Friday, October 26, 2007

How fast is normal?


I've forgotten how fast life can move. I've been crawling through life at a snail's pace of late, for forgiveable reasons, but it's only when you get back up to speed you start to realise quite how slow you were going.

In the last 24 hours I've rattled out a massive tender document with no spelling mistakes and some pretty pictures. It's just been picked up by the courier company so this is the first chance I've had to breathe in that time.

After starting to work on the document yesterday lunchtimes (well, I started on Wednesday but that would not make for a neat 24 hr timeline), I worked til eight, raced home to wait for the Tesco's guy to deliver my food, got very hungry as I waited which led to giving in to pizza from the freezerm, did another hour's work, crashed in bed around 11.30, dragged myself up at 8 this morning, had a fight with someone on the way to work (since when did it become perfectly normal to start yelling at people through your car window... would the penis in his saab have done that to me as a pedestrian? Twat...), recommenced the bloody tender document, briefed the studio, sourced images, checked showreels, ordered DVDs, spoke to the boss, answered emails, wrote case studies, checked facts, phoned R every now and again to check Welsh phrases (don't ask), cycled to Leather Lane, met some friends for lunch, ate falafel, cycled back, more document work, sent couriers, copychecked pages, played a move of internet scrabble, organised a night out at a musical next week, collated printed copies of the document, briefed the binding, wrote a letter, exchanged emails about grand plans that might, might just make life a whole heap better, sorted some DVD covers, put everything in a great big jiffy bag, lovingly sealed it shut and thrust it into the sweaty waiting hands of a courier.

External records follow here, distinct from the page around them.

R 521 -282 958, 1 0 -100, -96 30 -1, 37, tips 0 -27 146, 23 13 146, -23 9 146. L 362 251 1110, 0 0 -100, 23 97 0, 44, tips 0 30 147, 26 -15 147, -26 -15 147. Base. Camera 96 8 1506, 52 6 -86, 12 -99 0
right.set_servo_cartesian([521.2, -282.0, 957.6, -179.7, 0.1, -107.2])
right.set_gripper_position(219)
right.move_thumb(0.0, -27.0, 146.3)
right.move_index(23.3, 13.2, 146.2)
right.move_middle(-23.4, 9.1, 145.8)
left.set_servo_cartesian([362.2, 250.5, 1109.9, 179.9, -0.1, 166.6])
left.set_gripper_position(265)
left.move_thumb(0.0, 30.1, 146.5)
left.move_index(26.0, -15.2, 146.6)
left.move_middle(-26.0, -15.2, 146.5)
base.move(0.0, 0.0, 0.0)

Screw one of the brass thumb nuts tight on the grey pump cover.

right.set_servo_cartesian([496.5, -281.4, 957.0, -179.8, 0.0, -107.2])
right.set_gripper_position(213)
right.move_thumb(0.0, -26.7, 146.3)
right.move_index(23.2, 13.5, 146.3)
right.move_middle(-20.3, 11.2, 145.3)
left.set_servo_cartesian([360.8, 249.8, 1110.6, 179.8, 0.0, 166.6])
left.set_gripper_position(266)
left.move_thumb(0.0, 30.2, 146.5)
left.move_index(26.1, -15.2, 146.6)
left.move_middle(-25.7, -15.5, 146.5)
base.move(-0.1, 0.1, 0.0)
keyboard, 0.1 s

Two months ago, all of that could have easily have taken a week. We should have had longer to prep but the prospect didn't respond on a key question until Wednesday.

And the worst bit of it? I was due at my dermatologist's clinic at the hospital yesterday at 5pm for a procedure to remove the slightly dubious but increasingly hard to find mole on my right breast (radiotherapy shrunk it). I complete forgot about it. The first thing I heard of it was when she called my mobile at 5.15pm, politely wondering where I was.

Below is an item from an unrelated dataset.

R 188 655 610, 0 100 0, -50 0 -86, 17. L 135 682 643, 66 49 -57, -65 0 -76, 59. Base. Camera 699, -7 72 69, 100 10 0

And yes, I'm only operating at this speed because I can - my energy is returning - which in itself feels like a very good thing. But is this how I want to live my life? Not at this speed, no.

Not so fast that I forget to keep simple appointments.

But there are things I can do to slow down 'normal' and one of the many things accomplished today puts us one step closer to that. So hurrah for that.